Artificial intelligence won't take as many jobs as expected: Study
San Francisco, January 23
While researchers around the world expect job losses due to artificial intelligence (AI) soon, a new study has said that AI might not take as many jobs as expected.
A recent study conducted by MIT’s Computer Science and Artificial Intelligence Laboratory (CSAIL) investigated whether AI could perform tasks more efficiently than humans and whether it was cost-effective for businesses to replace human labour with AI.
The study took into consideration the broader implications of AI implementation in the labour market.
The researchers found computer vision AI can currently automate tasks that makeup 1.6 per cent of worker wages in the US economy, excluding agriculture.
However, only 23 per cent of those wages, equivalent to 0.4 per cent of the entire economy, would be cheaper for companies to automate instead of hiring human workers at current costs.
“We find that at today’s costs US businesses would choose not to automate most vision tasks that have “AI Exposure,” and that only 23 per cent of worker wages being paid for vision tasks would be attractive to automate,” the authors said.
“Overall, our findings suggest that AI job displacement will be substantial, but also gradual — and therefore there is room for (government) policy and retraining to mitigate unemployment impacts,” they added.

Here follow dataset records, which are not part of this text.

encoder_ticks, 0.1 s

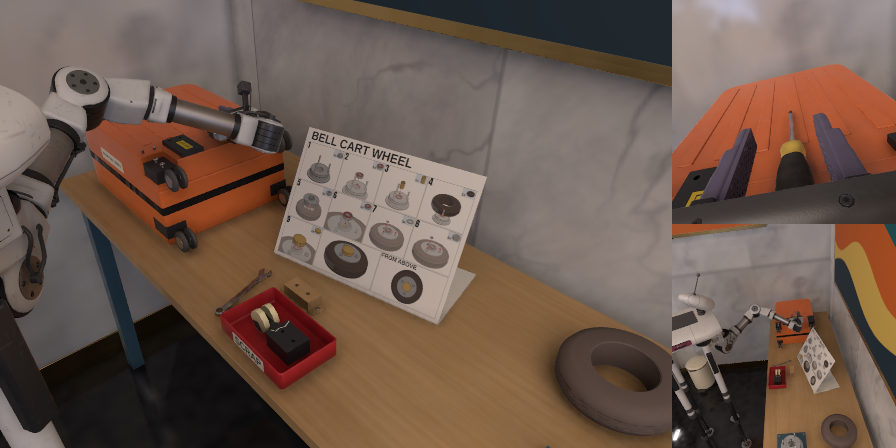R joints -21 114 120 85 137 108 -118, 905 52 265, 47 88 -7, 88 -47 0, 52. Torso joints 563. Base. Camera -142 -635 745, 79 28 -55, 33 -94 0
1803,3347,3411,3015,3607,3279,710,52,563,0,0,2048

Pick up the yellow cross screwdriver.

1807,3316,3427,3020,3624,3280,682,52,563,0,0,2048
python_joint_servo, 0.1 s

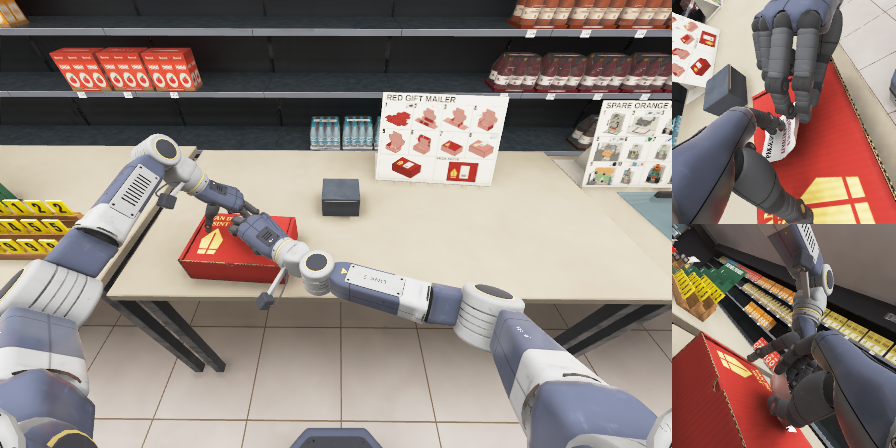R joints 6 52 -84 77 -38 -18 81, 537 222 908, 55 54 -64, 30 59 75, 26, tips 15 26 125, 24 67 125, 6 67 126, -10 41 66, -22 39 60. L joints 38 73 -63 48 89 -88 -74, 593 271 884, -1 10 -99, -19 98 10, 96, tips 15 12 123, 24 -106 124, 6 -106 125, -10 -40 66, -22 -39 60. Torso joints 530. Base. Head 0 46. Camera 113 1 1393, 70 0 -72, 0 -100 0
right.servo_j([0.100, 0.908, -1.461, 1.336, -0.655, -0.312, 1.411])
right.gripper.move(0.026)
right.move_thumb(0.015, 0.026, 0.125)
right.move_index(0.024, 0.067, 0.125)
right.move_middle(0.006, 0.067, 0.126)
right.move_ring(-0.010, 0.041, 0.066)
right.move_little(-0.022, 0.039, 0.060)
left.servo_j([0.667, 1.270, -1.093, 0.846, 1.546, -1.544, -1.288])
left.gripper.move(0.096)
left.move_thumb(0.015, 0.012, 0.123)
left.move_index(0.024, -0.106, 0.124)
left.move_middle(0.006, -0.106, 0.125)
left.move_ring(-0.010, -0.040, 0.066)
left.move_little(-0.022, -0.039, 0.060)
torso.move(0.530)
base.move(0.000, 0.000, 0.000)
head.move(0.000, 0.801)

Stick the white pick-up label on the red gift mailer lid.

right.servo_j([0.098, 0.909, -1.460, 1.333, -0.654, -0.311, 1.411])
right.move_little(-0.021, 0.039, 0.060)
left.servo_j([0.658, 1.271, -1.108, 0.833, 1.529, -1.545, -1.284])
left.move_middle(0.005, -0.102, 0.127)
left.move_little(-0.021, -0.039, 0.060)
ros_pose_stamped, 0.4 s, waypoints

The study included examples of “vision tasks” that AI could achieve including analysing images from hospital diagnostic equipment or examining trays to ensure they contain the correct items.
Researchers surveyed employees to determine the share of their tasks that could be accomplished by computer vision. They subsequently developed models to assess cost-effectiveness.
They discovered that using AI visual detection to replace workers would rarely be worthwhile.
“We find that the median employee works in a firm where close to none of the vision tasks are cost-effective to automate. Even a firm with 5,000 employees, i.e., larger than 99.9 per cent of firms in the US, could only cost-effectively automate less than one-tenth of their existing vision labour at the current cost structure,” the researchers stated.
The study acknowledged that the cost of AI will decrease over time, but the authors don’t think it will do so as quickly as some have suggested. They also predicted that it would take some time for AI to have a major impact on these kinds of professions.